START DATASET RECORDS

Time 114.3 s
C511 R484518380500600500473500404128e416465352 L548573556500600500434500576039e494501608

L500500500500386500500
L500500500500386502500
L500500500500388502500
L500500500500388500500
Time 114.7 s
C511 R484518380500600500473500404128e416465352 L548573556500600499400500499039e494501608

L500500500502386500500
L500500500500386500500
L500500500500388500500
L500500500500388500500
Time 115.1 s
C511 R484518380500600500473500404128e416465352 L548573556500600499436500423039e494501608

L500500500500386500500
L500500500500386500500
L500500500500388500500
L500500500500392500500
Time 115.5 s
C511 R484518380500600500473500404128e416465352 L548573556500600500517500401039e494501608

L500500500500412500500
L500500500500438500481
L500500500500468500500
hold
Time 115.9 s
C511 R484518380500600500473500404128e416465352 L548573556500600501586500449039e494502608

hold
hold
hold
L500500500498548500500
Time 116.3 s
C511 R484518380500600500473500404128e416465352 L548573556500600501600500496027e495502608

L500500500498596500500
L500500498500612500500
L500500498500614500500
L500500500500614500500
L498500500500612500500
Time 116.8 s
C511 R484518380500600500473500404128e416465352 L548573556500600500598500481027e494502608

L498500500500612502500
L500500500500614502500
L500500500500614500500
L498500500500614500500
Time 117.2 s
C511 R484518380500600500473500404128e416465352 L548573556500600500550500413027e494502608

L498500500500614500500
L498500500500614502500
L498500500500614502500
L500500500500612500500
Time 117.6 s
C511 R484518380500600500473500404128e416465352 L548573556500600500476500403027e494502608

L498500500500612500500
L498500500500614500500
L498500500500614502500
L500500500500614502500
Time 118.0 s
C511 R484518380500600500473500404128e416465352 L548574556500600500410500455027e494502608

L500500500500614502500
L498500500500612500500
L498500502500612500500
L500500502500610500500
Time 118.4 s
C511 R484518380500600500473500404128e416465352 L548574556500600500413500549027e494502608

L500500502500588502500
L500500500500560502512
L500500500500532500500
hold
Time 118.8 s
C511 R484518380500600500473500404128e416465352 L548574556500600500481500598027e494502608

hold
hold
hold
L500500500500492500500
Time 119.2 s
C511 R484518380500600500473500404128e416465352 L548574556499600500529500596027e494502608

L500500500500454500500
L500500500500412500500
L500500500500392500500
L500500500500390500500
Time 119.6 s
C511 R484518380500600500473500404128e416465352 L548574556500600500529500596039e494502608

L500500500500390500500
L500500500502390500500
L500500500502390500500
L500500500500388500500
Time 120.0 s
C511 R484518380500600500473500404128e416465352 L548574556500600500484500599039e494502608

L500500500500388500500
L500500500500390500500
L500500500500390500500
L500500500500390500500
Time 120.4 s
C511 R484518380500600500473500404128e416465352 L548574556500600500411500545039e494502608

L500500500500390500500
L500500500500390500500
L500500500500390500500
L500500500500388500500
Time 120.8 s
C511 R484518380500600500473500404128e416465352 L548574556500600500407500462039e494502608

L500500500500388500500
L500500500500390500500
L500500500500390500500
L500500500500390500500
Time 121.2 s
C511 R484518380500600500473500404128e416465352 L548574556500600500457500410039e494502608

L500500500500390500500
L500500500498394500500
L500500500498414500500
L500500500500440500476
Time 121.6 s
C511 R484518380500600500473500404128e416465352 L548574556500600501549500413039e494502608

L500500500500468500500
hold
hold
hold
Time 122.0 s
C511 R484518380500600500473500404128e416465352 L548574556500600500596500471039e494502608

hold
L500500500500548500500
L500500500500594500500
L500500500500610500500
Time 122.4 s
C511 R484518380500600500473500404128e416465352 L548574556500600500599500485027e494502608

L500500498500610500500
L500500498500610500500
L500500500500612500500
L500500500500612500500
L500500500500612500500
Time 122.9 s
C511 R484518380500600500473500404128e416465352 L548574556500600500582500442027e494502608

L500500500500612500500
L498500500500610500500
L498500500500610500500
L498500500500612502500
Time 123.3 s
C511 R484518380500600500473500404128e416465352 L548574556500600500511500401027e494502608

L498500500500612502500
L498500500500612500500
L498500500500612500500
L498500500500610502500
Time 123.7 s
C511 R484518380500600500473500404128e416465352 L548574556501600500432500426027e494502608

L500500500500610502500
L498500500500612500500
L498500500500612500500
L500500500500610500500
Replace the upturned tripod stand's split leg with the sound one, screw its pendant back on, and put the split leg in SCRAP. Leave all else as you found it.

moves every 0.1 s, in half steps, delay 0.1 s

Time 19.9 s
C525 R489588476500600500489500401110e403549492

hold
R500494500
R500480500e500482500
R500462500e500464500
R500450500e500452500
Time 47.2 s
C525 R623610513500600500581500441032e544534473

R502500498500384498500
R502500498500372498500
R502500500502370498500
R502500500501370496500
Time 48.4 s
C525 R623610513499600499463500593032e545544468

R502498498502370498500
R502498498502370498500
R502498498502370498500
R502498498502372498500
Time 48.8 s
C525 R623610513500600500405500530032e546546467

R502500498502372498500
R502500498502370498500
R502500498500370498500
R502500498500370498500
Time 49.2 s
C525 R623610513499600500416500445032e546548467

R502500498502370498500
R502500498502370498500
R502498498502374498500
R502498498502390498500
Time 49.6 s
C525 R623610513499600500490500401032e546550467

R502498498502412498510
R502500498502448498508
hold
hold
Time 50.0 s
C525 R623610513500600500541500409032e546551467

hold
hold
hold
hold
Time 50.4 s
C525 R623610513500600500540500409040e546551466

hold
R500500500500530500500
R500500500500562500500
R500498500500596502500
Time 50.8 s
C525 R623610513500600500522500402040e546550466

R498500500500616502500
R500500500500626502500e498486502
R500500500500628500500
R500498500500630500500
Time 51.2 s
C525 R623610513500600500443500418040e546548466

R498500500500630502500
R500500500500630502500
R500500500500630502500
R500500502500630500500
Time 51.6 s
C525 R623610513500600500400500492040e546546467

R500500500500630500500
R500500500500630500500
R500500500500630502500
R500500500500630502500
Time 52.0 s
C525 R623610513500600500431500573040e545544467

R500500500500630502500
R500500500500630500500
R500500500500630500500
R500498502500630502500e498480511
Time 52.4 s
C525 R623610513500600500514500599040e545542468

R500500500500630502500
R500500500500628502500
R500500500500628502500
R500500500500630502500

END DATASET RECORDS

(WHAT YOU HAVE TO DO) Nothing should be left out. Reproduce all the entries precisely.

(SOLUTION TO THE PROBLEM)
Time 114.3 s
C511 R484518380500600500473500404128e416465352 L548573556500600500434500576039e494501608

L500500500500386500500
L500500500500386502500
L500500500500388502500
L500500500500388500500
Time 114.7 s
C511 R484518380500600500473500404128e416465352 L548573556500600499400500499039e494501608

L500500500502386500500
L500500500500386500500
L500500500500388500500
L500500500500388500500
Time 115.1 s
C511 R484518380500600500473500404128e416465352 L548573556500600499436500423039e494501608

L500500500500386500500
L500500500500386500500
L500500500500388500500
L500500500500392500500
Time 115.5 s
C511 R484518380500600500473500404128e416465352 L548573556500600500517500401039e494501608

L500500500500412500500
L500500500500438500481
L500500500500468500500
hold
Time 115.9 s
C511 R484518380500600500473500404128e416465352 L548573556500600501586500449039e494502608

hold
hold
hold
L500500500498548500500
Time 116.3 s
C511 R484518380500600500473500404128e416465352 L548573556500600501600500496027e495502608

L500500500498596500500
L500500498500612500500
L500500498500614500500
L500500500500614500500
L498500500500612500500
Time 116.8 s
C511 R484518380500600500473500404128e416465352 L548573556500600500598500481027e494502608

L498500500500612502500
L500500500500614502500
L500500500500614500500
L498500500500614500500
Time 117.2 s
C511 R484518380500600500473500404128e416465352 L548573556500600500550500413027e494502608

L498500500500614500500
L498500500500614502500
L498500500500614502500
L500500500500612500500
Time 117.6 s
C511 R484518380500600500473500404128e416465352 L548573556500600500476500403027e494502608

L498500500500612500500
L498500500500614500500
L498500500500614502500
L500500500500614502500
Time 118.0 s
C511 R484518380500600500473500404128e416465352 L548574556500600500410500455027e494502608

L500500500500614502500
L498500500500612500500
L498500502500612500500
L500500502500610500500
Time 118.4 s
C511 R484518380500600500473500404128e416465352 L548574556500600500413500549027e494502608

L500500502500588502500
L500500500500560502512
L500500500500532500500
hold
Time 118.8 s
C511 R484518380500600500473500404128e416465352 L548574556500600500481500598027e494502608

hold
hold
hold
L500500500500492500500
Time 119.2 s
C511 R484518380500600500473500404128e416465352 L548574556499600500529500596027e494502608

L500500500500454500500
L500500500500412500500
L500500500500392500500
L500500500500390500500
Time 119.6 s
C511 R484518380500600500473500404128e416465352 L548574556500600500529500596039e494502608

L500500500500390500500
L500500500502390500500
L500500500502390500500
L500500500500388500500
Time 120.0 s
C511 R484518380500600500473500404128e416465352 L548574556500600500484500599039e494502608

L500500500500388500500
L500500500500390500500
L500500500500390500500
L500500500500390500500
Time 120.4 s
C511 R484518380500600500473500404128e416465352 L548574556500600500411500545039e494502608

L500500500500390500500
L500500500500390500500
L500500500500390500500
L500500500500388500500
Time 120.8 s
C511 R484518380500600500473500404128e416465352 L548574556500600500407500462039e494502608

L500500500500388500500
L500500500500390500500
L500500500500390500500
L500500500500390500500
Time 121.2 s
C511 R484518380500600500473500404128e416465352 L548574556500600500457500410039e494502608

L500500500500390500500
L500500500498394500500
L500500500498414500500
L500500500500440500476
Time 121.6 s
C511 R484518380500600500473500404128e416465352 L548574556500600501549500413039e494502608

L500500500500468500500
hold
hold
hold
Time 122.0 s
C511 R484518380500600500473500404128e416465352 L548574556500600500596500471039e494502608

hold
L500500500500548500500
L500500500500594500500
L500500500500610500500
Time 122.4 s
C511 R484518380500600500473500404128e416465352 L548574556500600500599500485027e494502608

L500500498500610500500
L500500498500610500500
L500500500500612500500
L500500500500612500500
L500500500500612500500
Time 122.9 s
C511 R484518380500600500473500404128e416465352 L548574556500600500582500442027e494502608

L500500500500612500500
L498500500500610500500
L498500500500610500500
L498500500500612502500
Time 123.3 s
C511 R484518380500600500473500404128e416465352 L548574556500600500511500401027e494502608

L498500500500612502500
L498500500500612500500
L498500500500612500500
L498500500500610502500
Time 123.7 s
C511 R484518380500600500473500404128e416465352 L548574556501600500432500426027e494502608

L500500500500610502500
L498500500500612500500
L498500500500612500500
L500500500500610500500
Replace the upturned tripod stand's split leg with the sound one, screw its pendant back on, and put the split leg in SCRAP. Leave all else as you found it.

moves every 0.1 s, in half steps, delay 0.1 s

Time 19.9 s
C525 R489588476500600500489500401110e403549492

hold
R500494500
R500480500e500482500
R500462500e500464500
R500450500e500452500
Time 47.2 s
C525 R623610513500600500581500441032e544534473

R502500498500384498500
R502500498500372498500
R502500500502370498500
R502500500501370496500
Time 48.4 s
C525 R623610513499600499463500593032e545544468

R502498498502370498500
R502498498502370498500
R502498498502370498500
R502498498502372498500
Time 48.8 s
C525 R623610513500600500405500530032e546546467

R502500498502372498500
R502500498502370498500
R502500498500370498500
R502500498500370498500
Time 49.2 s
C525 R623610513499600500416500445032e546548467

R502500498502370498500
R502500498502370498500
R502498498502374498500
R502498498502390498500
Time 49.6 s
C525 R623610513499600500490500401032e546550467

R502498498502412498510
R502500498502448498508
hold
hold
Time 50.0 s
C525 R623610513500600500541500409032e546551467

hold
hold
hold
hold
Time 50.4 s
C525 R623610513500600500540500409040e546551466

hold
R500500500500530500500
R500500500500562500500
R500498500500596502500
Time 50.8 s
C525 R623610513500600500522500402040e546550466

R498500500500616502500
R500500500500626502500e498486502
R500500500500628500500
R500498500500630500500
Time 51.2 s
C525 R623610513500600500443500418040e546548466

R498500500500630502500
R500500500500630502500
R500500500500630502500
R500500502500630500500
Time 51.6 s
C525 R623610513500600500400500492040e546546467

R500500500500630500500
R500500500500630500500
R500500500500630502500
R500500500500630502500
Time 52.0 s
C525 R623610513500600500431500573040e545544467

R500500500500630502500
R500500500500630500500
R500500500500630500500
R500498502500630502500e498480511
Time 52.4 s
C525 R623610513500600500514500599040e545542468

R500500500500630502500
R500500500500628502500
R500500500500628502500
R500500500500630502500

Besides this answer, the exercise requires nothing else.